Artmış risk, SSRI tedavisinin tahmini sona ermesinden sonra 12 haftaya kadar devam etti ve ardından risk SSRI tedavisinin başlamasından önceki seviyelere döndü.

Araştırmacılar, SSRI tedavisi ile şiddet içeren suç arasındaki ilişkinin genç yetişkinlerde olduğu kadar 60 yaşına kadar olan yetişkinlerde de var olduğunu gösterdi (çalışma 60 yaşın üzerindeki yetişkinlerdeki ilişkiyi araştırmadı). Bununla birlikte, araştırmacılar, araştırmadaki bireylerin yalnızca yüzde 2,7'sinin çalışma süresi boyunca şiddet suçları işlediğini, bu da küçük bir SSRI kullanıcı alt grubuna uygulanan riskin artması anlamına geldiğini söyledi.

Lagerberg, "Önceki çalışmalar, depresyonun kendisinin şiddet içeren suç riskinde üç kat artışla ilişkili olduğunu ve elbette birçok SSRI'nin depresyon için reçete edildiğini göstermiştir" dedi. “SSRI'nin herhangi bir etkisinden ziyade şiddet içeren suçla ilişkiye neden olan temelde yatan depresyon olabilir. Bu ilişkinin nedenlerini ortaya çıkarmak için daha fazla çalışmaya ihtiyaç var. "

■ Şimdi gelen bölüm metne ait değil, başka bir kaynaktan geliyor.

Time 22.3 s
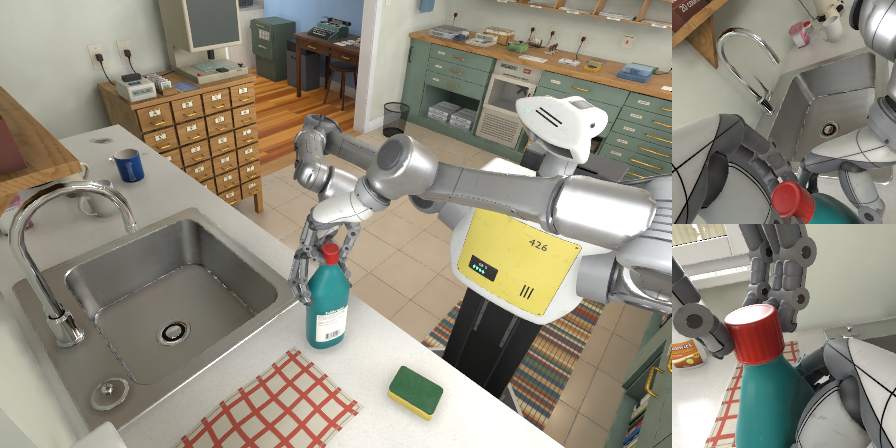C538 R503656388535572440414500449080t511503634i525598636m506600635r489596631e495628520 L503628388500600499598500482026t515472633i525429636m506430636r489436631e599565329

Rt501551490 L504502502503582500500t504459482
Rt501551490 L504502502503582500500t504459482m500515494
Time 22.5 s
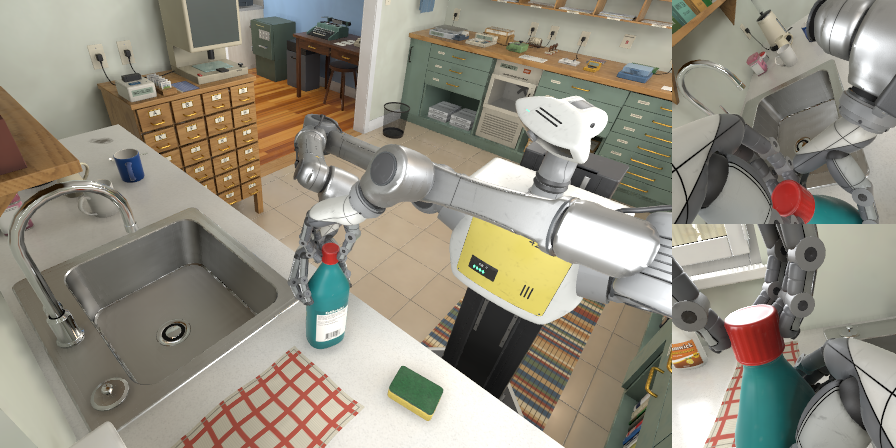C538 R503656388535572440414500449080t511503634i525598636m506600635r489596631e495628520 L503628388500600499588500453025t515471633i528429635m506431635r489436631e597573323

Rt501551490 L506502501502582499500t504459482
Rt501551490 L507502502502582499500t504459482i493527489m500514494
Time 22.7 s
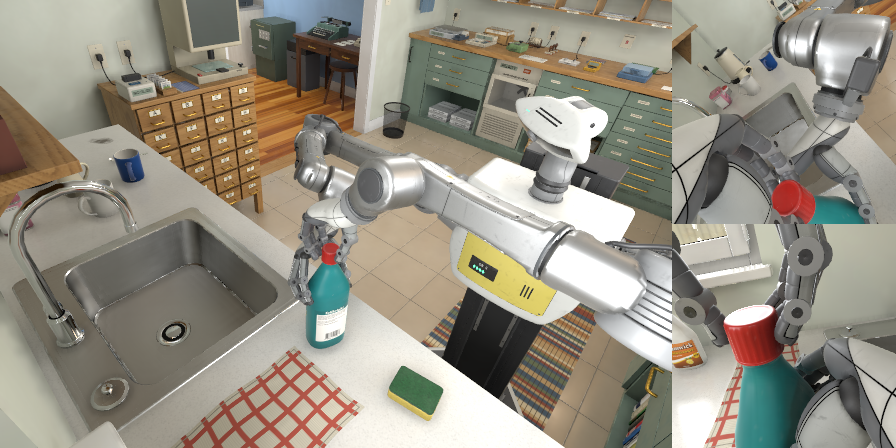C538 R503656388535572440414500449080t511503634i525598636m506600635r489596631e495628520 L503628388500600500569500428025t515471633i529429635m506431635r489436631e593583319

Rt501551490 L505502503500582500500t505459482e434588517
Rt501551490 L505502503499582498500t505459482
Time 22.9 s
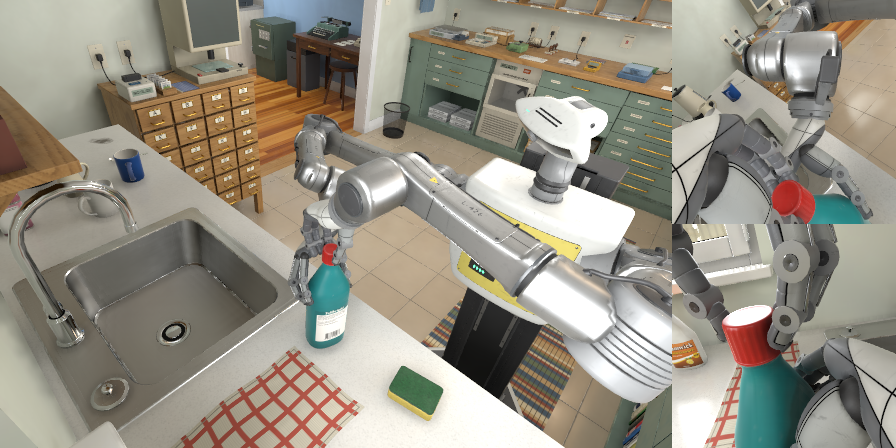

“Sonuçlarımız, yaş grupları arasında SSRI tedavisi sırasında ve muhtemelen sonrasında şiddet riski konusunda klinik farkındalığa ihtiyaç olabileceğini gösteriyor” dedi. "Ancak, örneklemimizdeki yaklaşık yüzde 97'lik SSRI kullanıcılarının büyük bir çoğunluğu, şiddet suçunun sonucunu yaşamayacak, bu nedenle çalışmalarımızın bu bağlamda anlaşılması gerekiyor. Bulgularımız, antidepresan alan insanların büyük çoğunluğunu etkilemiyor ve bireylerin SSRI tedavisini durdurmaları için ya da reçete yazanların tedaviden fayda görebilecek bireylerden vazgeçmeleri için temel olarak kullanılmamalıdır. "

"Yine de, klinisyenler agresif eğilimleri olan kişilere SSRI reçete ederken dikkatli olmalıdır" dedi. “Risk, SSRI nedeniyle veya altta yatan bozukluk nedeniyle artmış olup olmadığına bakılmaksızın, SSRI tedavisi sırasında hangi bireysel özelliklerin bir kişiye daha yüksek şiddet suçları işleme riski verebileceğini belirlemek için daha fazla çalışma gereklidir. ilaçlar. "

Çalışma hakemli dergide yayınlandı Avrupa Nöropsikofarmakoloji.